In case 3), I believe it is more natural (also faster from my experience than multiple sample(Sampler, N, randomize = true)) to call something like randomize(method, x) or randomize!(method, x). method here contain information about x so that some computations are done once. This is true for scrambling.

A simple example is for shifting lattice.

  1. Generating the randomized lattice x = sample(lattice,n) is computationally expansive (it uses generating vector etc).
  2. Randomizing from x is easy: r = shift(x) where shift is just an addition with modulus +rand(dim).
  3. This should be longer r = sample(lattice,x, random = true)

In RandomizedQuasiMonteCarlo.jl, I implemented randomization in the spirit of 3). How would you prefer this to fit into this package? API Ideally, with option 2) and 3) on the table (I guess it depends on the user application).

ParadaCarleton commented 1 year ago

Yes it would be nice to merge RandomizedQuasiMonteCarlo.jl into this one. I was waiting to have something more mature.

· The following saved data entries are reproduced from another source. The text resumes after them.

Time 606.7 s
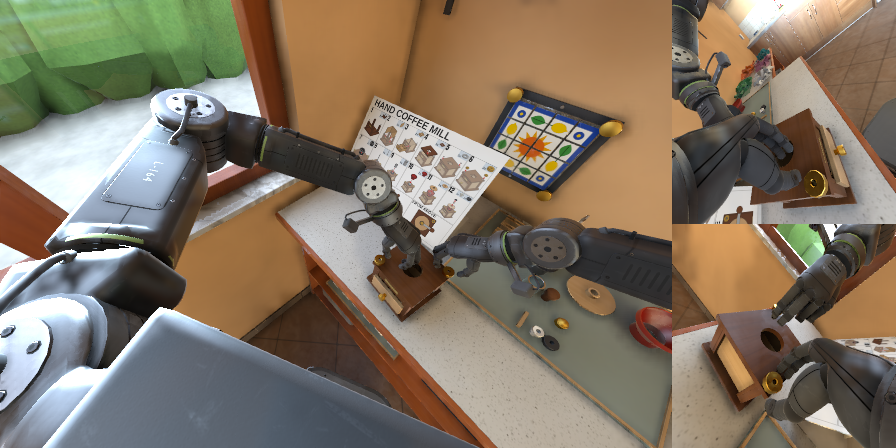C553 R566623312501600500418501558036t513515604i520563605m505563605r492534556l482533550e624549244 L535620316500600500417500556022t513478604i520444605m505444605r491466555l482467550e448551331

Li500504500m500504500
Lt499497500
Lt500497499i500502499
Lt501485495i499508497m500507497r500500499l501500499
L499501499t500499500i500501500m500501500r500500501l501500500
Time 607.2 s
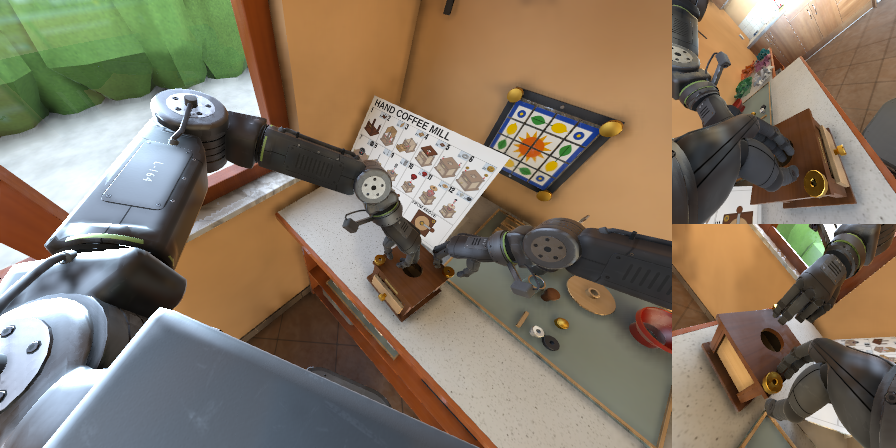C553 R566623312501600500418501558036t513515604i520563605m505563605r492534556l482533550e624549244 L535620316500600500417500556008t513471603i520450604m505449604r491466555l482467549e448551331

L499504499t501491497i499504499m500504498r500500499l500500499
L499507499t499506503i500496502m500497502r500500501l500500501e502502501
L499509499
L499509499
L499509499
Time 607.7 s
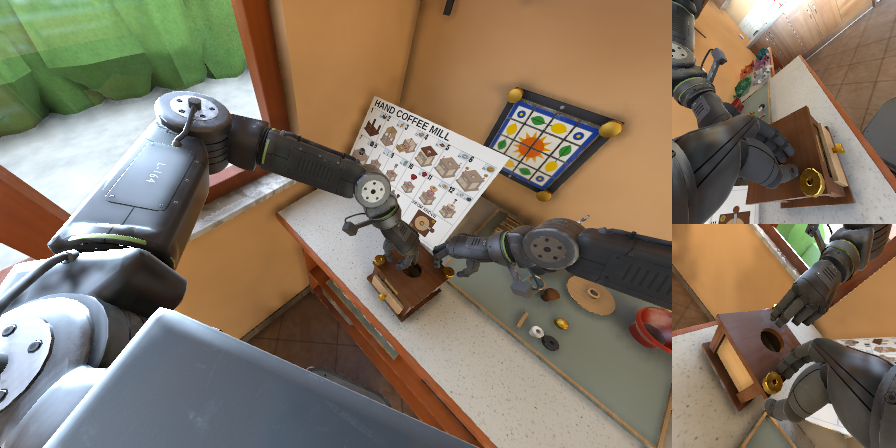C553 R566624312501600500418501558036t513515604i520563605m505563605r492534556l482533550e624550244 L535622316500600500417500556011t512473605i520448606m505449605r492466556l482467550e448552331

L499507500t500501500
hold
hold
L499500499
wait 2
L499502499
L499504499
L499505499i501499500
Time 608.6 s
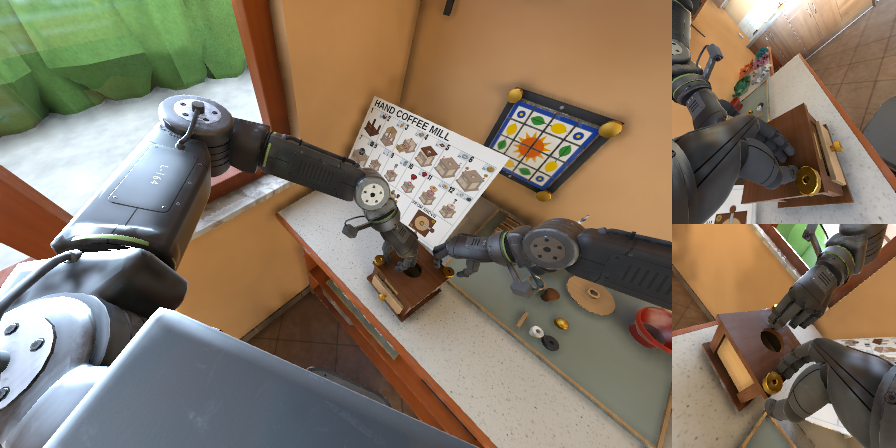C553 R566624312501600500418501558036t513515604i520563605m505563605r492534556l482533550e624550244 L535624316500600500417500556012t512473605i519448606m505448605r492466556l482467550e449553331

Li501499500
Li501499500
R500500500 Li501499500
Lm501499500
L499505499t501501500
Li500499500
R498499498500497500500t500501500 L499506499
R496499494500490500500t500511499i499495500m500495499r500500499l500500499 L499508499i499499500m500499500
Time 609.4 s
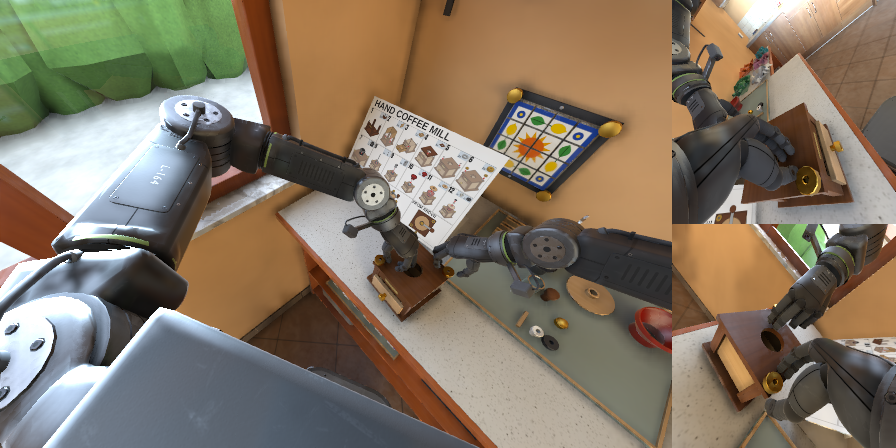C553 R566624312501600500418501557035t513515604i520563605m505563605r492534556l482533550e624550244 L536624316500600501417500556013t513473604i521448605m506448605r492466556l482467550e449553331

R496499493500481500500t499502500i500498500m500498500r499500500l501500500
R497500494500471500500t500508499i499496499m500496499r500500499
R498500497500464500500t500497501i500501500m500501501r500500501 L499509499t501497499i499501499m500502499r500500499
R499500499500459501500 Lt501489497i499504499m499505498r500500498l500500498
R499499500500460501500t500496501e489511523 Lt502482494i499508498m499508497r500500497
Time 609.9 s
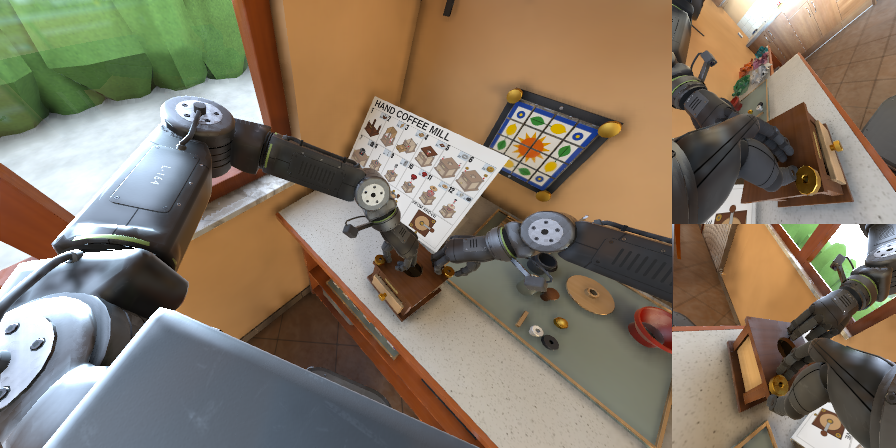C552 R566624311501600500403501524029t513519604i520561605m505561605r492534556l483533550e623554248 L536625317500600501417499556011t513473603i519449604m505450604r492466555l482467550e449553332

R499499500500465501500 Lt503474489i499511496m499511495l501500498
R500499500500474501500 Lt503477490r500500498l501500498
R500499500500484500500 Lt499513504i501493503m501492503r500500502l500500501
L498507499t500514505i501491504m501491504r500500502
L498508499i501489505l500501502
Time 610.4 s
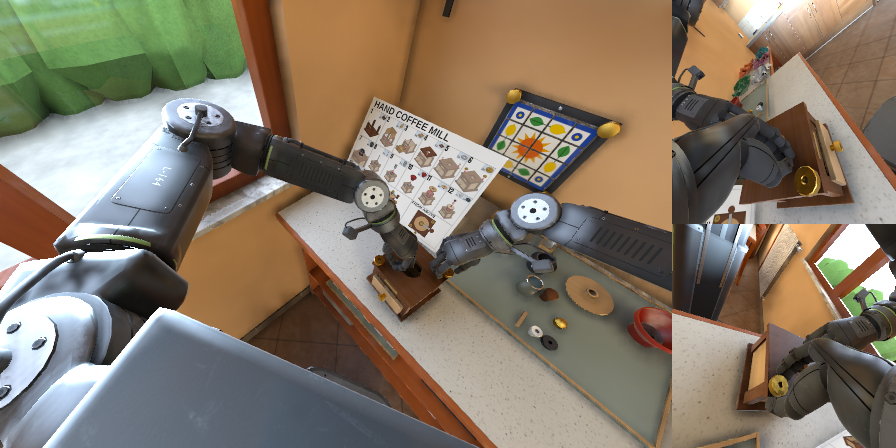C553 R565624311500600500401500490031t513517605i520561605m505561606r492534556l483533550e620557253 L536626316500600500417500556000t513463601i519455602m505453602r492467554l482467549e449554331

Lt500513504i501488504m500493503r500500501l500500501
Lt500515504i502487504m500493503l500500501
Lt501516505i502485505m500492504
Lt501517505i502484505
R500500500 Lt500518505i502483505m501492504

I think my initial question kind of remain on the interface. We want to

  1. sample a low discrepancy x = (x_1, ..., x_N) sequences via sample(Sampler, N)
  2. Most of the time we need to randomize these sequences r= (r_1, ..., r_N). This in most package is done at the same time as 1) because it is faster, and we just care about one sequence r. I often see it written like r = sample(Sampler, N, randomize = true)
  3. Sometimes we want to randomize the same point sequence x multiple times (r[1], r[2], ..., r[M]) (to get an error estimate).

In case 3), I believe it is more natural (also faster from my experience than multiple sample(Sampler, N, randomize = true)) to call something like randomize(method, x) or randomize!(method, x). method here contain information about x so that some computations are done once. This is true for scrambling.

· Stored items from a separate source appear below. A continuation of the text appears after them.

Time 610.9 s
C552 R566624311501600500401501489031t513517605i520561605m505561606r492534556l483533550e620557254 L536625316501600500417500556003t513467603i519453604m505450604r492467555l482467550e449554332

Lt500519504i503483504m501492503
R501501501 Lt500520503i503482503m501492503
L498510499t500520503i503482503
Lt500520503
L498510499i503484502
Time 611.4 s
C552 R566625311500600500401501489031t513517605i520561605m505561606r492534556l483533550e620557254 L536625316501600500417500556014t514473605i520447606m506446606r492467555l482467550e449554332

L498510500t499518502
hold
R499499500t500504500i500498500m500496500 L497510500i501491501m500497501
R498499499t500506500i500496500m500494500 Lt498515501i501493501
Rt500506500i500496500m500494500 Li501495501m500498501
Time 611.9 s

A simple example is for shifting lattice.

  1. Generating the randomized lattice x = sample(lattice,n) is computationally expansive (it uses generating vector etc).
  2. Randomizing from x is easy: r = shift(x) where shift is just an addition with modulus +rand(dim).
  3. This should be longer r = sample(lattice,x, random = true)

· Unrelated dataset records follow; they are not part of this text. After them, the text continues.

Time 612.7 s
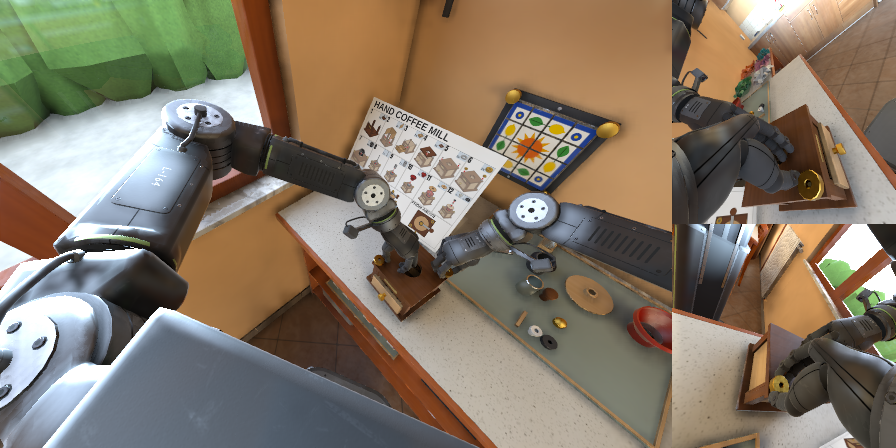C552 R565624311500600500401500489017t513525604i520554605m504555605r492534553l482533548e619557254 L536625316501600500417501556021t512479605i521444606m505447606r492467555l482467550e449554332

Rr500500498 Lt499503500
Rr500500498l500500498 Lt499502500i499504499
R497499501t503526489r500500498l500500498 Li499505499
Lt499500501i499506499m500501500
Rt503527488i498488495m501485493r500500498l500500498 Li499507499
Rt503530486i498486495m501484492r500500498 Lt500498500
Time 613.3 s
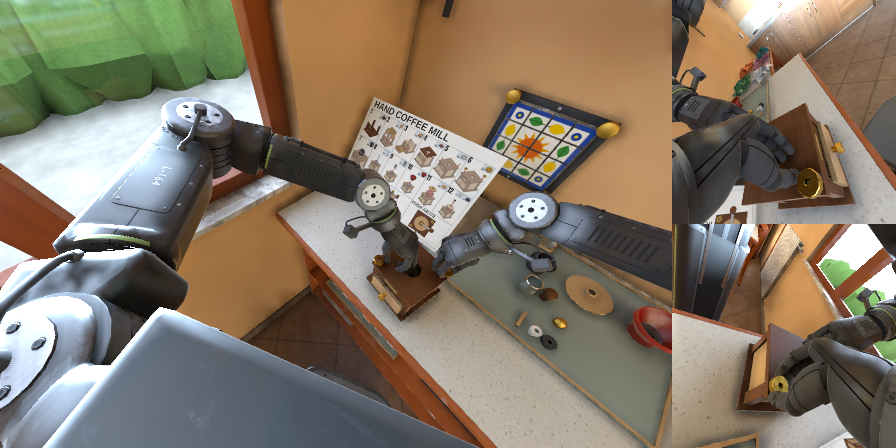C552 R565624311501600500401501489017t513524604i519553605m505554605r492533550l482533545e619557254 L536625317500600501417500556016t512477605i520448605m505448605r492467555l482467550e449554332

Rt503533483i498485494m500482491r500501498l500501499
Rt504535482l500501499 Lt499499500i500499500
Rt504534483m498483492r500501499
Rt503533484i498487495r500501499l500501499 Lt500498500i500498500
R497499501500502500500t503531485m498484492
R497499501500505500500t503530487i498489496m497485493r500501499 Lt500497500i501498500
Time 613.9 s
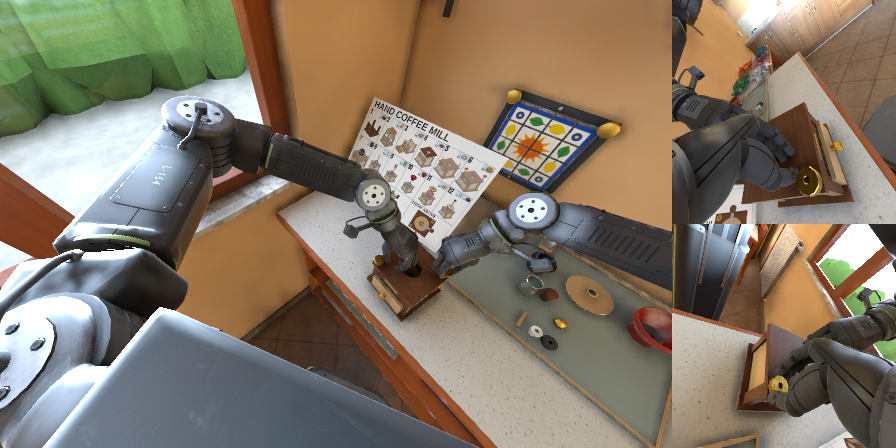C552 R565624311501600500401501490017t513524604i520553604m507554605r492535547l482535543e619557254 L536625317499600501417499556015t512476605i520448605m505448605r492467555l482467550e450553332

In RandomizedQuasiMonteCarlo.jl, I implemented randomization in the spirit of 3). How would you prefer this to fit into this package? API Ideally, with option 2) and 3) on the table (I guess it depends on the user application).

We're planning to to rework the API anyways, so I wouldn't worry about that. Feel free to rewrite the interface, if you'd like.

Ideally, I think we would have something like sample(n, dimension, Faure(k)) to generate n independent replications of dimension^k points, and similar for Sobol (which should generate nets of size 2^k).

dmetivie commented 1 year ago

What would be the best way to integrate Randomized methods to this package? Should I fork this package and "do some copy/paste" my code into a new src file (then deprecate RandomizedQuasiMonteCarlo.jl to only update in QuasiMonteCarlo.jl)? Or create a fork which basically call RandomizedQuasiMonteCarlo.jl (as the sample function is doing with Sobol.jl, LatticeRules.jl etc)?

ChrisRackauckas commented 1 year ago

Either way, though I think the packages are small enough that just adding it to the src file is a good way to do it.

ParadaCarleton commented 1 year ago

What would be the best way to integrate Randomized methods to this package? Should I fork this package and "do some copy/paste" my code into a new src file (then deprecate RandomizedQuasiMonteCarlo.jl to only update in QuasiMonteCarlo.jl)? Or create a fork which basically call RandomizedQuasiMonteCarlo.jl (as the sample function is doing with Sobol.jl, LatticeRules.jl etc)?

I think merging RQMC into QMC.jl is a good idea.